Research talk:Revision scoring as a service/Work log/2015-07-22
Latest comment: 9 years ago by EpochFail in topic Wednesday, July 22, 2015
Wednesday, July 22, 2015
editWhite Cat asked me to check how many task lacked any labels for our ongoing Wiki labels campaigns.
wikilabels=> SELECT campaign.id, wiki, COUNT(*) FROM campaign INNER JOIN task ON campaign_id = campaign.id LEFT JOIN label ON task_id = task.id WHERE task_id IS NULL GROUP BY campaign.id, wiki; id | wiki | count ----+--------+------- 4 | enwiki | 602 9 | frwiki | 19949 6 | fawiki | 261 3 | ptwiki | 4 5 | trwiki | 1546 8 | azwiki | 20000 7 | ptwiki | 1058 (7 rows)

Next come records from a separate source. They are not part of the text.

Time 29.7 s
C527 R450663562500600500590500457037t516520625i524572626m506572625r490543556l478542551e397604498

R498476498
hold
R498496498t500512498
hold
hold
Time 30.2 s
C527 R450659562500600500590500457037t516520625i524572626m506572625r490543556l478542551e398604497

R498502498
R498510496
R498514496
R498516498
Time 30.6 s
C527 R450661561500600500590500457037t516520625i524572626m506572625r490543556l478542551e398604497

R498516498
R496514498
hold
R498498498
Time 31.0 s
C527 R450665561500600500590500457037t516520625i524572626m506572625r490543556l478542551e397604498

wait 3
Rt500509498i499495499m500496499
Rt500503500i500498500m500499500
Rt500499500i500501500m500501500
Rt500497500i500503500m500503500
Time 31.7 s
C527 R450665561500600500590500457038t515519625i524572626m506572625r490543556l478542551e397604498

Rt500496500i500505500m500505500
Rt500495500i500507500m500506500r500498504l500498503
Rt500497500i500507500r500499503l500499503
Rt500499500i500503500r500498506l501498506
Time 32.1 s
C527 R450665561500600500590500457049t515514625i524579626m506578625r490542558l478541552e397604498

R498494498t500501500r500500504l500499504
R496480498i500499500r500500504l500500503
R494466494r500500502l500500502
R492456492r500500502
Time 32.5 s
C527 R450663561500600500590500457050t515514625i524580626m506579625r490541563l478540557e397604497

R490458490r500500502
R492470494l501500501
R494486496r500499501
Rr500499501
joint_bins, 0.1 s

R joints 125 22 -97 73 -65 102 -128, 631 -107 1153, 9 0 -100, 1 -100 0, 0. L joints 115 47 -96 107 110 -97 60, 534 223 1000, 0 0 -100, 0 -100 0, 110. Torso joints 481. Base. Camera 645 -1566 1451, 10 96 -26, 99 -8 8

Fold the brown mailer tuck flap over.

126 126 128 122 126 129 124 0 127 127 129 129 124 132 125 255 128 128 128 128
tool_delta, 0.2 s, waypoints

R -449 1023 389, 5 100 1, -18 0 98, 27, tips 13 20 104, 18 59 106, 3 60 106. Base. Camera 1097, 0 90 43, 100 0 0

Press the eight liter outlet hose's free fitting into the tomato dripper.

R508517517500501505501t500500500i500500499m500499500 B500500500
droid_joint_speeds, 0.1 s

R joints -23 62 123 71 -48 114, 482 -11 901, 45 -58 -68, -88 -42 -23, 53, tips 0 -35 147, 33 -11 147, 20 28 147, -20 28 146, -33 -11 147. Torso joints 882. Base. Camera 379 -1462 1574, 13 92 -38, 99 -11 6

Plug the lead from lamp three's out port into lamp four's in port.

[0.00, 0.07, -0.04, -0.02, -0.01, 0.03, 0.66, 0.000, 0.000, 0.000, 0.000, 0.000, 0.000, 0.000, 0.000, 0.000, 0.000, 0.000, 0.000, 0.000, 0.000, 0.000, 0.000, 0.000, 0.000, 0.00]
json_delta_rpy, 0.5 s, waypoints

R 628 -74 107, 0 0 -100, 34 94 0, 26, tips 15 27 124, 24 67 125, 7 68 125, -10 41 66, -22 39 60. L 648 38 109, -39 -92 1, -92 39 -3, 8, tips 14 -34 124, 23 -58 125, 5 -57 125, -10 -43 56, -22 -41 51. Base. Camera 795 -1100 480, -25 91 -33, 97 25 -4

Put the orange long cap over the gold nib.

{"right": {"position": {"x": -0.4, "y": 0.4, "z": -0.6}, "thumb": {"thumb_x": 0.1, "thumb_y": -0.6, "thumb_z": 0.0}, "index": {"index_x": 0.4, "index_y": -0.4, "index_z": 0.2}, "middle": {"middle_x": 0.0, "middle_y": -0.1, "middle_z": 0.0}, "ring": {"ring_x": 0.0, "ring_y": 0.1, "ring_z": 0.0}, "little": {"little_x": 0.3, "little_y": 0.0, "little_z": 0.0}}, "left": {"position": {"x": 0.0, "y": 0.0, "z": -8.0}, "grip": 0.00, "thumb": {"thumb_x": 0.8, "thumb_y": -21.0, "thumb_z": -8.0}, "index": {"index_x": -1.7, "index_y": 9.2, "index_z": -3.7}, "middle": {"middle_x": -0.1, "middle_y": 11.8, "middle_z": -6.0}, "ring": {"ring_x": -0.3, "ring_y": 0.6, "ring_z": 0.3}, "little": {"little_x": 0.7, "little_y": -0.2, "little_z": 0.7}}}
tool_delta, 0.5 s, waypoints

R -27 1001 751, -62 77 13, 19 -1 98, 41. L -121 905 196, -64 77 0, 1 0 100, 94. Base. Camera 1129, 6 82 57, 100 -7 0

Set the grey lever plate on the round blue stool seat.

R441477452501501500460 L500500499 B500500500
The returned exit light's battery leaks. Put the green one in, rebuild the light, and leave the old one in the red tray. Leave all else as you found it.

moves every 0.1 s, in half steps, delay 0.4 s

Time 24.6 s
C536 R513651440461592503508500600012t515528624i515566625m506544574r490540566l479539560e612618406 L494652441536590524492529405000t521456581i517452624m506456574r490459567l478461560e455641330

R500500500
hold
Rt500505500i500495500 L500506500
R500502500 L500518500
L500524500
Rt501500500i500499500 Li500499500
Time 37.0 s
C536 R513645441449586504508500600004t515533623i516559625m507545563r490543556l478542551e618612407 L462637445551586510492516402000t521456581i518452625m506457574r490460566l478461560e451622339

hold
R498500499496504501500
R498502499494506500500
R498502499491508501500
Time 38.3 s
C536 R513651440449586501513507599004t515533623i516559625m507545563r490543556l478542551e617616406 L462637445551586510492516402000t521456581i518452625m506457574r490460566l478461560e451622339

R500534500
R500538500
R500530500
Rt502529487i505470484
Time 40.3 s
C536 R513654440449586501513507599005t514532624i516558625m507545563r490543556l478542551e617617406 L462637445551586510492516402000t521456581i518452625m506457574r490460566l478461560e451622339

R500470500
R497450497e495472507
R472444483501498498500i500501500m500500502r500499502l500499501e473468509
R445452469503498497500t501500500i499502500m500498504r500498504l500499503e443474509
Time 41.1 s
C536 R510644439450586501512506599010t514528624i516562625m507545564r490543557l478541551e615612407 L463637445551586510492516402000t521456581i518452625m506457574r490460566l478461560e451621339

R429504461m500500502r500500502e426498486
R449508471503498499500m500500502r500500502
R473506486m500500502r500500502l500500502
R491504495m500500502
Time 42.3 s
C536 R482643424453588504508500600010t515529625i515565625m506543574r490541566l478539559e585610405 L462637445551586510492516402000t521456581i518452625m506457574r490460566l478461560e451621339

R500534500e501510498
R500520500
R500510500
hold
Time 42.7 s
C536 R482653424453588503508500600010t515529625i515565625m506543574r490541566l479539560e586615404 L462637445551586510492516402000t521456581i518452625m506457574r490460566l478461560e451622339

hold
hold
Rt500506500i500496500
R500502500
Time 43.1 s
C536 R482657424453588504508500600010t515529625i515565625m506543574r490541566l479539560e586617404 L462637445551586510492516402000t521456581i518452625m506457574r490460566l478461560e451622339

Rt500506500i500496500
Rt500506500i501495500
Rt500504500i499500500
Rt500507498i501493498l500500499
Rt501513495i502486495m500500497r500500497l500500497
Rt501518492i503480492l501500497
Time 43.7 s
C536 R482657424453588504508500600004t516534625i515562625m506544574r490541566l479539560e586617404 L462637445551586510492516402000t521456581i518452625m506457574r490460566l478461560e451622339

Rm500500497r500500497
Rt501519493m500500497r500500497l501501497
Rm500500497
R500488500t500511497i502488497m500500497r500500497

It looks like we have a lot of duplicate labels for enwiki due to running the auto-labeling after people got started with labeling.
Let's check how much energy we wasted (also autolabeling we'll be able to check).
wikilabels=> SELECT wiki, SUM(CAST(labels > 1 AS INT)) FROM (SELECT wiki, task_id, COUNT(label.*) AS labels FROM campaign INNER JOIN task ON campaign_id = campaign.id LEFT JOIN label ON task_id = task.id WHERE task_id IS NOT NULL GROUP BY wiki, task_id) AS foo GROUP BY wiki; wiki | sum --------+----- enwiki | 702 fawiki | 187 frwiki | 0 ptwiki | 285 trwiki | 57 (5 rows)
So in enwiki, we got 702 human labels that we didn't need to finish the campaign due to autolabeling. --EpochFail (talk) 14:52, 22 July 2015 (UTC)